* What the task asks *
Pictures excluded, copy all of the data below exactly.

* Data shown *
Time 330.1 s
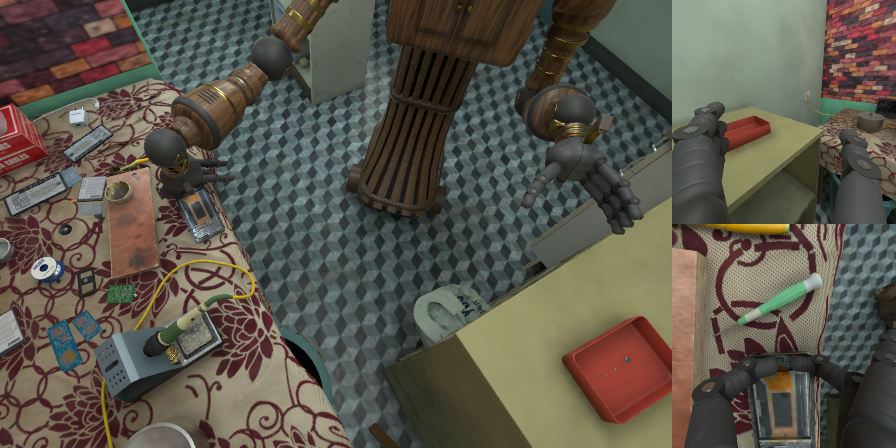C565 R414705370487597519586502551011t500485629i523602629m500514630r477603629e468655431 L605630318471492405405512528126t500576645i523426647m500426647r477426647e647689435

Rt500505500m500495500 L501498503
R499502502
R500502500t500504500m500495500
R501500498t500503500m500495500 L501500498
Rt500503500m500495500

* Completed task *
Time 330.1 s
C565 R414705370487597519586502551011t500485629i523602629m500514630r477603629e468655431 L605630318471492405405512528126t500576645i523426647m500426647r477426647e647689435

Rt500505500m500495500 L501498503
R499502502
R500502500t500504500m500495500
R501500498t500503500m500495500 L501500498
Rt500503500m500495500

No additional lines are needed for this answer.